Jaala - Hard Hold - Albums - Reviews - Soundblab

Jaala - Hard Hold

by Mark Steele Rating:8 Release Date:2015-12-08

Unwilling to play straight 4/4 songs and follow the crowd in being diva-cloned or a bargain-bin pop-rock band with bland material, Melbourne four-piece; Jaala. Made up of Cosmina Jaala (former Queensland native), Nic Lam – guitar; Loretta Wild – bass; Maria Moles – drums, They are a musical unit ready to challenge the status quo. Their debut full-length album, Hard Hold, possesses an urge to scratch the annoying itch of current sounds and clichés.

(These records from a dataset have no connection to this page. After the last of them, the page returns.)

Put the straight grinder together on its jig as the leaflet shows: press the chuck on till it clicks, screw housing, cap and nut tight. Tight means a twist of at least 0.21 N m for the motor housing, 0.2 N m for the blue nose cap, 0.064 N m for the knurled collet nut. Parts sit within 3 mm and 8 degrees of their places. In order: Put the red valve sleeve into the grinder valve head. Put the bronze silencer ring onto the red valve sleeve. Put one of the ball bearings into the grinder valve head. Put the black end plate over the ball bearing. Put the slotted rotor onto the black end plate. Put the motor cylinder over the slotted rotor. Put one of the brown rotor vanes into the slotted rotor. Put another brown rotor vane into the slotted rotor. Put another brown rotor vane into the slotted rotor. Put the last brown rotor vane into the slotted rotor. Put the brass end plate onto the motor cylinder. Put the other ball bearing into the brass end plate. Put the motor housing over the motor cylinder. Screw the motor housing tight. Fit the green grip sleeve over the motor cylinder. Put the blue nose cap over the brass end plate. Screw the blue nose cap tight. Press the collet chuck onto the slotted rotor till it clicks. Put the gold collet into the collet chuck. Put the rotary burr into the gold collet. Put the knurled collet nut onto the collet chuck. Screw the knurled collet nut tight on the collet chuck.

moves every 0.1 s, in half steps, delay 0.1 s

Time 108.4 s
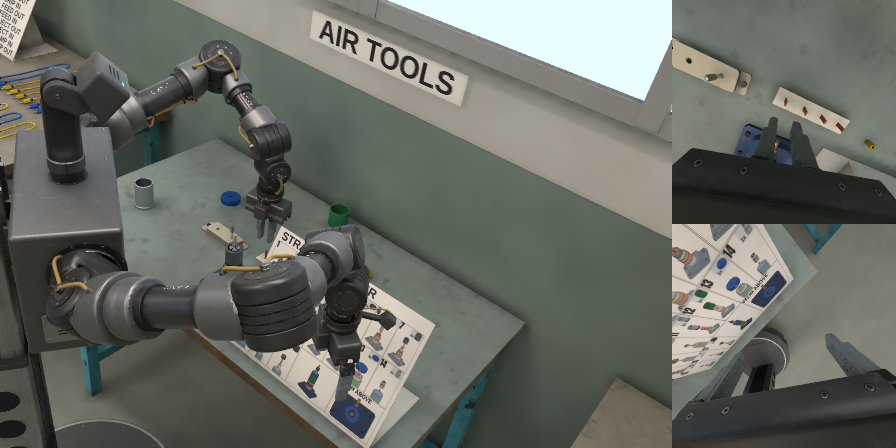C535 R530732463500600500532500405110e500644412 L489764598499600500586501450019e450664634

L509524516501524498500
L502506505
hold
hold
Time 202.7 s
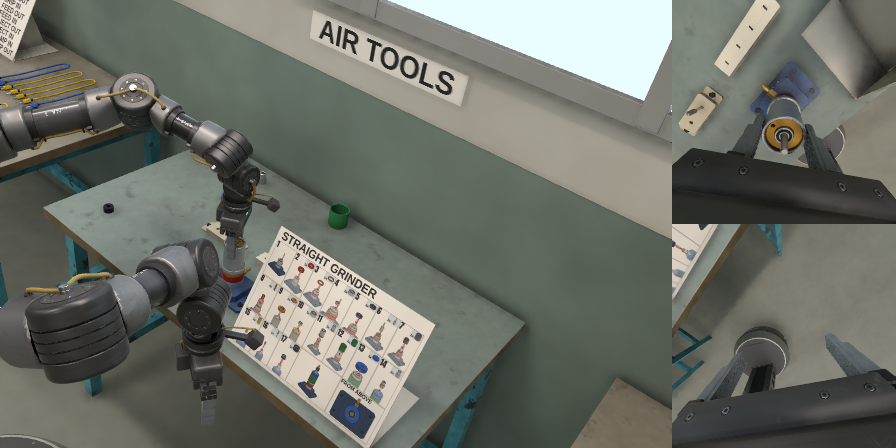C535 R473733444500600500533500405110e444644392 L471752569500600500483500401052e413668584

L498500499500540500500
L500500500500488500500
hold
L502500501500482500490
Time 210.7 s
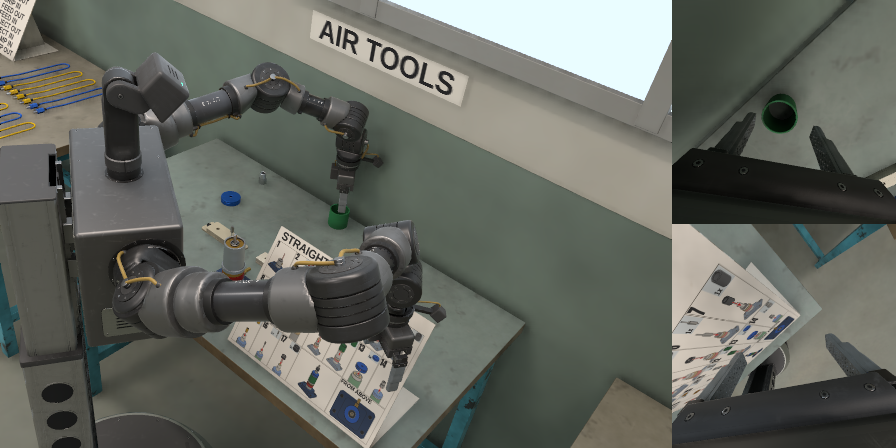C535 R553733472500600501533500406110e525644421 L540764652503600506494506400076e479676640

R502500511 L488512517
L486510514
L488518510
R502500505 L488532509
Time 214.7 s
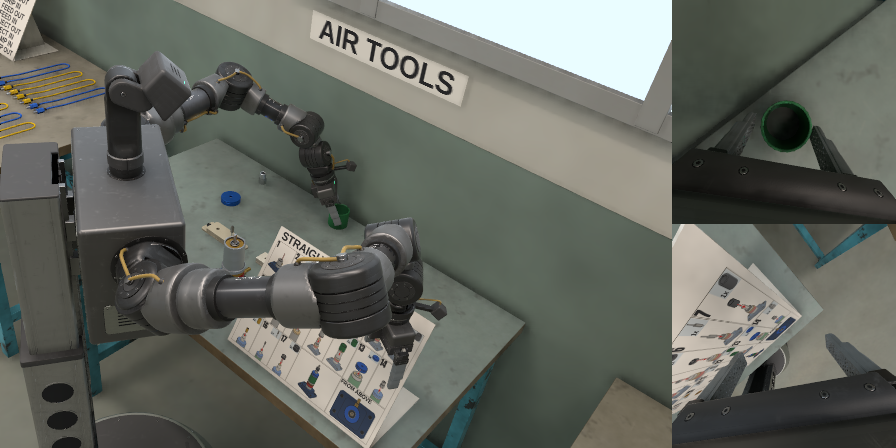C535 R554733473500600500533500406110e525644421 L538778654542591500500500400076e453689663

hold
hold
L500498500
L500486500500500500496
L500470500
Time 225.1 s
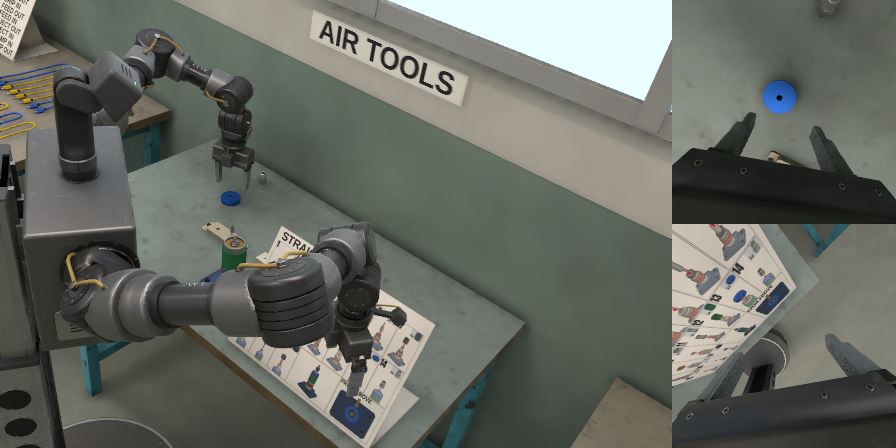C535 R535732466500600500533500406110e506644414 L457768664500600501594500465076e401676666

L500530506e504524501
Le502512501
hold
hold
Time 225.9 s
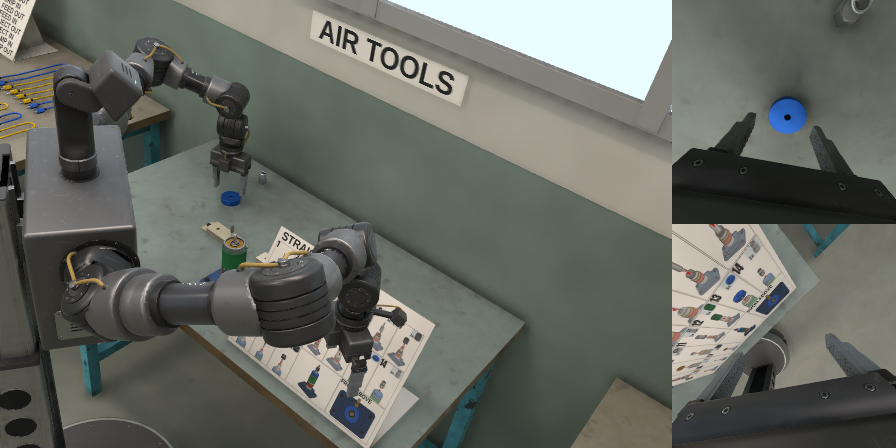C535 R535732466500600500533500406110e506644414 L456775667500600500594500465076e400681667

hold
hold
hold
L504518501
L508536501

For those working out the mystery behind the album artwork of a Cosima all shabby-haired, garbed in a furry bolero-jacket, sporting a pair of goat horns, the following could be the meaning behind it: ‘Jaala’ is a name mentioned in the Old Testament, according to the King James Bible, it states: “A wild she-goat, one of the Nethinim, (Nehemiah. 7:58).” A wild she-goat? That may well be a very close analogy for an artist: curious in nature and quite independent, as the group’s experimental musical concoction stems from prying into and extracting from various styles such as jazz fusion, rock, R&B, and punk, with no one genre clearly dominating.

The helping hand, in the album's seven-day-long production is Paul Gober, bass player of fellow antipodean futuristic jazz-funkateers Hiatus Kaiyote, who has steered the music into a thinking man’s glitch-rock. Hard Hold commences with the title namesake. It is a what-could-have-been sad song, held together by rallied-through guitar chord changes, anchored, paralleled bass with neat drum chops. It, along with ‘Double Dutch’, induces flashbacks to Jeff Buckley’s ‘So Real’.

Cosima brings to the table on this song and other tracks a pungent Gwen Stefani/Bjork whining, weaving whimsically melodies, aching cries and angst-filled screams.  The songs on offer here all have their own eccentric attraction and tale to tell, with it mainly due to Cosima’s quirky vocal expressions. ‘Ticket’ (Sounds very Led Zeppelin I & II albums in tone) and ‘Warsong’ are two sides of the same scatty jazz hard rock fusion coin and re-introduces the familiar 1970‘s progressive music formula with a sharp twist – minus the elongated solos. Actually the solos are what could make the recording more edgy, but that could be an instalment in subsequent recordings.

‘Order’ feels like early Artic Monkeys ska-skanking with The Clash, the soulful ‘Salt Shaker’ sounds like Cosima giving a guilt stab and pain relief at leaving family behind in her coastal hometown, and maybe a grudge with local religious and drunken hangouts she says “Those happy-holy-heinous houses/ They spread out and out for mileses/I’d rather give my two good playing hands/than to stay in that hot climate with every one of those men/They’ll forgive me when they’re dead/They’ll forgive me when they’re dead and gone”. The reverb drenched ‘Lowlands’ calmly sidesteps allowing the surreal dreamy to light irritable overtones on the guitars to ring out.  Last but not least number ‘Hymn’ is an emotional stuck loop rhythmic carousel caught in a steady moving shoegaze vortex of guitar strata.

A few listens maybe advised for some of us to appreciate and digest Hard Hold’s multifarious rhythmic and harmonic complexities. As this is a band carving their own identity alongside Hiatus Kaiyote, and are simultaneously introducing a new generation of Pop, Rock and R&B listeners to explore seemingly elitist musical avenues. In doing so, Jaala have paved the way for up and coming artists to assist in breaking down the walls of mediocrity, to usher in a brave new musical world.